Back in the Saddle – A New Chapter Towards UCI Gran Fondo Worlds 2027
After a long break from blogging, I’m back—with purpose.
Over the past couple of years, road cycling has quietly but profoundly reshaped my daily life. What started as a barely thought-out promise to my dad—that I’d tag along if he ever committed to riding Halvvättern instead of his usual full Vättern—has somehow evolved into a deeply motivating pursuit of endurance, structure, and self-discovery. Now, I’m taking it one big pedal stroke further: I’m officially setting my sights on qualifying for—and racing in—the UCI Gran Fondo World Championships in Haute-Savoie, France, in 2027.
This blog will document the journey: the early morning rides, the FTP breakthroughs, the gear dilemmas, and the inevitable setbacks. I’ll share what’s working, what’s not, and how I’m managing the long climb from weekend warrior to world-championship hopeful.
The Plan: Three Years of Purpose
This isn’t just about riding more. I’ve created a structured, periodized training plan that builds over three years.
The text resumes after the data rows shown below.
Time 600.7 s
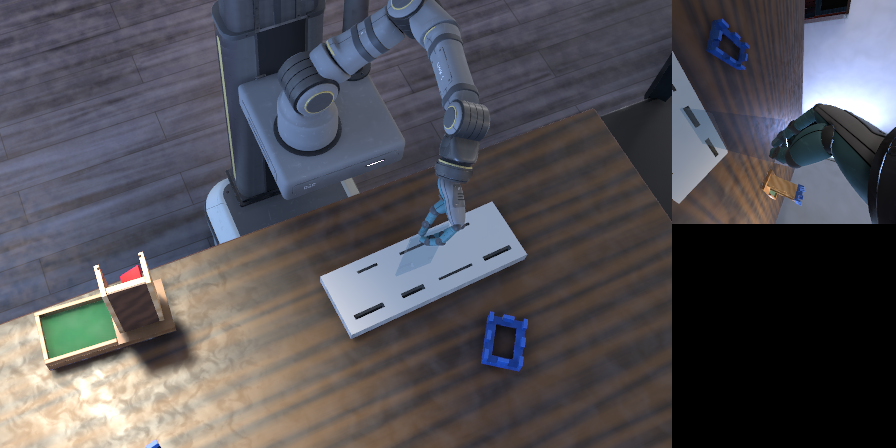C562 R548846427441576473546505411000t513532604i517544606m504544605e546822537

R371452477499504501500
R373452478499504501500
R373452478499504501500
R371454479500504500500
Here’s the overview:
2025 — The Foundation Year
- Focus: Aerobic base, strength durability, and consistent training volume.
- Cycling Goal: Raise FTP to ~225 watts.
- Running Goal: Get comfortable running
- Weekly Load: About 8–9 hours.
- Equipment: I’m staying loyal to my trusty Emonda ALR5 for now.
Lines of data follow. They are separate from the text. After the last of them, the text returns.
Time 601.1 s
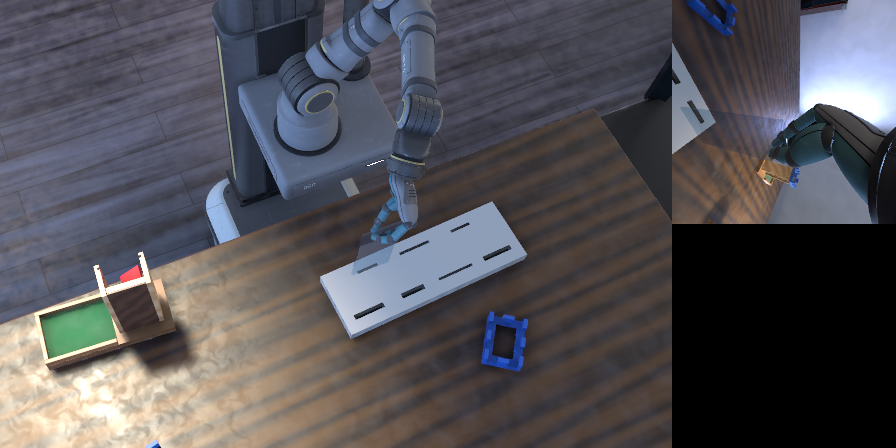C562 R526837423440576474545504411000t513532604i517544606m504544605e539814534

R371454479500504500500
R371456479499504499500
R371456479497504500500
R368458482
2026 — The Race Fitness Year
- Events: Vätternrundan (target: under 9 hours), potentially a UCI qualifier Gran Fondo as a dress rehearsal.
- Cycling Goal: Push FTP to ~250 watts and CTL (Chronic Training Load) to ~75–80.
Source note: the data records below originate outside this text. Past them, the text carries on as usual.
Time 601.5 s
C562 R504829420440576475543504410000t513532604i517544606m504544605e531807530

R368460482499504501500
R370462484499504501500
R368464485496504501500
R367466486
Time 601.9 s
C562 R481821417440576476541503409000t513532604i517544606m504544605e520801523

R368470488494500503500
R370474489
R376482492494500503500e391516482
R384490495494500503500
- Running Goal: Sub-25:00 5k.
- Upgrade: A carbon disc road bike enters the mix.
2027 — The Championship Year
- Peak Goal: Qualify for and race Haute-Savoie Worlds.
- Target FTP: 305 watts at 4.2–4.3 W/kg.
- CTL: Peaking around 85–90.
- Equipment: Optimization, not overhaul—fine-tuning fit and aerodynamics.
Training Structure: Balancing Stress with Structure
Right now, I’m in the “Base 1” phase. Weekly training includes:
- Zone 2 endurance rides to build aerobic capacity.
- Strength training twice a week.
- Introductory running sessions to establish consistency.
- Long rides over the summer weekends.
Why Write This?
I need this blog. Not for motivation—though that’s a nice side effect—but for clarity. Writing keeps me honest, curious, and grounded. It lets me connect the dots between physical output and mental focus, between the data and the story.
So here we go. Three years. One goal. A lot of sweat, spreadsheets, and maybe a few smashed PRs along the way.